Fiscal turbo replaces lame duck Trump

Posted 15 January 2021

As we wrote last week, there is a broad consensus that this year will see a strong economic rebound as mass vaccinations finally put an end to pandemic – even if we have to wait until the second half of the year to see it. Ahead of next Wednesday’s inauguration of Joe Biden’s as the 46th President of the United States, there is also a widespread expectation that the new administration will usher in a more sustained recovery than the faltering US growth displayed over the last quarter of 2020. The hope is that Biden will be able to deliver on his campaign promises of substantial but also structurally beneficial fiscal stimulus. If he can, it would amount to a rebuilding of US crumbling infrastructure towards a better, greener future. Some even see this as the opportunity for a re-run of Franklin D Roosevelt’s New Deal, credited with having put an end to the crippling depression of the 1930s.

The Biden administration’s announcement on Thursday of an immediate fiscal support programme worth an additional $1.9 trillion confirmed these expectations. This explains why US and global stocks saw another week of positive returns, despite the fight against the COVID pandemic increasingly hampering economic activity everywhere. The $1.9 trillion programme does not contain any notable elements of fiscal investment into sustainable infrastructure, focusing instead on overcoming the household and business income gap that lockdowns are inflicting, and on ramping up vaccination to a huge scale. The (potentially more contentious) investment plan will only come in February. While the markets might want to see that right away, the deal on the table allows for rapid bipartisan approval now, and consensus-building later.

The step-change compared to last quarter is that US policy is no longer paralysed by Donald Trump’s erratic and divisive leadership, and there is a palpable sense of urgency for immediate action from the incoming administration. And, compared to what we expected they could deliver last year, the events of last week have increased such action significantly. The surprise attainment of a majority in the Senate by the Democratic Party, together with Trump’s behaviours making him (and the Republican Party’s operational leadership to some extent) unpalatable for much of the  centre-right US electorate, have vastly increased the Biden administration’s policy power and ability to execute.

From a UK perspective, this change is comparable to the improvement in political momentum between Theresa May’s and Boris Johnson’s governments following the Conservative Party’s landslide election win in December 2019. Except that there is one crucial difference – Biden knows how to ‘be president’, having played an integral role in President Obama’s administration. The first 100 days of the incoming president promise to be more dynamic than previous changeovers of US government. It should make a welcome change to the stifling inertia and lack of effective policy response that marred US policy since the pandemic landed last March, which made Trump increasingly insecure about his unpopularity amid the looming economic downturn.
From this angle there is further upside potential to come from Biden’s medium-term policy portfolio, and this week’s announcements mean that his administration is off to a good start. Unfortunately, elsewhere the near-term picture is not quite as unanimously positive.

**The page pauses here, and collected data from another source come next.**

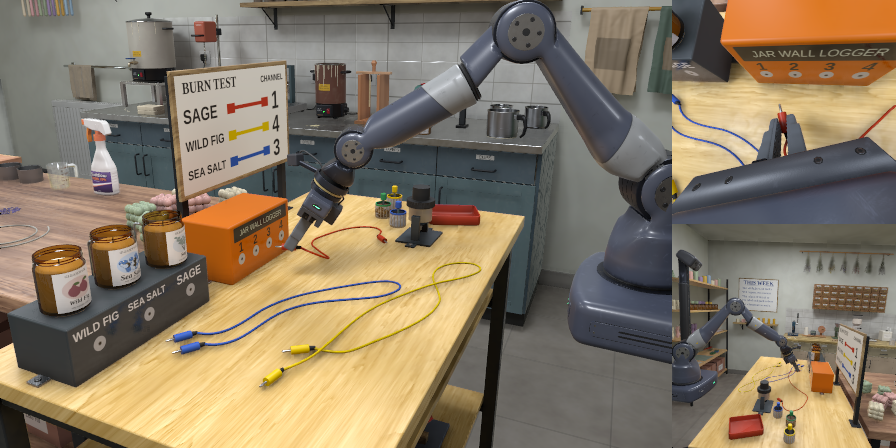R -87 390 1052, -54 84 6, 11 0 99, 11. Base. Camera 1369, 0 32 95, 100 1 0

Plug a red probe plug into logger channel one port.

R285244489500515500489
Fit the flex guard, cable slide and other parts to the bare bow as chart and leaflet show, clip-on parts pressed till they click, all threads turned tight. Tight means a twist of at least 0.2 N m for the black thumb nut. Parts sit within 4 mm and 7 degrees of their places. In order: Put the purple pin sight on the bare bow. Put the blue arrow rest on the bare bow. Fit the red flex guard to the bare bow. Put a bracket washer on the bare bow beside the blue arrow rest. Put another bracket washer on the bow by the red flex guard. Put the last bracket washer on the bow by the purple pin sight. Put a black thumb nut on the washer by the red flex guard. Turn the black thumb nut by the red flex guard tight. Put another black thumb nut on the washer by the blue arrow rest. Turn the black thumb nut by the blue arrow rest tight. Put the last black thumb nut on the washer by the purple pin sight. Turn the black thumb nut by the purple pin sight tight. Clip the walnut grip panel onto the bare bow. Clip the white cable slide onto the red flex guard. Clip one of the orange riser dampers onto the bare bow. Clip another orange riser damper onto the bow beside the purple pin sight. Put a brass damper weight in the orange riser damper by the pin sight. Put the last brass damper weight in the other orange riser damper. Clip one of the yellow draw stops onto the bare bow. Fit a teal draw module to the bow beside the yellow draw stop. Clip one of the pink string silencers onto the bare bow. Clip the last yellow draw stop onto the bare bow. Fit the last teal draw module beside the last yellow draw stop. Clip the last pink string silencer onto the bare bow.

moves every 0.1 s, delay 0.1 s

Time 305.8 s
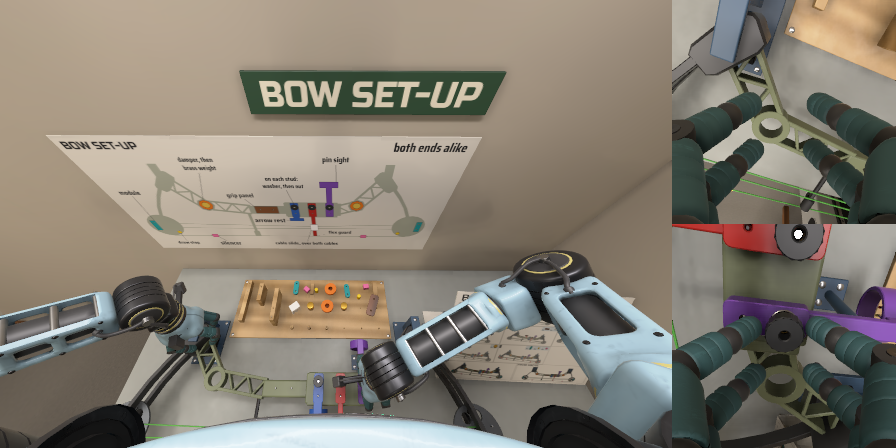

The UK is grappling with the worst second wave public health pressures of anywhere in Europe, at the same time as attempting to bed down the post-Brexit trade framework. We suggested before Christmas that both sides would be well advised to delay implementation of the trade deal’s measures for long enough to allow businesses to prepare, given the last-minute agreement had left no time to do this in an orderly fashion. Not surprisingly, the UK stock market lagged its global peers once again. However, with a strong rebound of growth, and potentially a green infrastructure rebuilding effort around the world firmly on the 2021 horizon, UK stocks may still come good in the near term. The UK market’s domination of distinctly cyclical sectors and global companies, together with having been unloved because of Brexit uncertainties, is making investments in UK large caps (FTSE100) still one of the more promising likely sources of portfolio returns during 2021.